Purpose: Aspiration pneumonia is an important complication of drug intoxication with decreased mental status. The purpose of the study is to investigate the risk factors of aspiration pneumonia in the patients of benzodiazepine overdose with or without co-ingestion of other drugs. Methods: A retrospective chart review of patients who visited the emergency department between January 2012 and December 2014 was conducted. Demographic data, time from ingestion to visit, initial vital signs, symptoms, mental status, medical history, laboratory results, chest radiological findings and co-ingested medications were recorded.
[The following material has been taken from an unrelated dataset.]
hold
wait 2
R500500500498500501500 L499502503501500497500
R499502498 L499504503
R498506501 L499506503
Multiple logistic analyses were performed to verify the association between variables and the development of aspiration pneumonia. Results: A total of 249 patients presented to the emergency department with benzodiazepine overdose. Aspiration pneumonia had developed in 24 patients (9.6%). Univariate analysis revealed time from ingestion to visit was longer, Glasgow coma scale score was lower, hypoxia was presented, leukocytosis was shown, types of ingested drugs was high, less activated charcoal was applied and tricyclic antidepressants was taken in patients that developed aspiration pneumonia. Time from ingestion to visit (odds ratio (OR) 1.121, 95% confidence interval (CI), 1.057-1.189, p=0.000), GCS score (OR 0.724. 95% CI, 0.624-0.839, p=0.000), oxygen saturation (OR 0.895, 95% CI, 0.835-0.959, p=0.002), and co-ingestion of TCA (OR 4.595, 95% CI, 1.169-18.063, p=0.029) were identified as risk factors of morbidity of aspiration pneumonia upon multiple logistic regression analysis. Conclusion: Time from ingestion to visit, low GCS score, low oxygen saturation and co-ingestion of TCA were risk factors of the development of aspiration pneumonia in benzodiazepine overdose patients.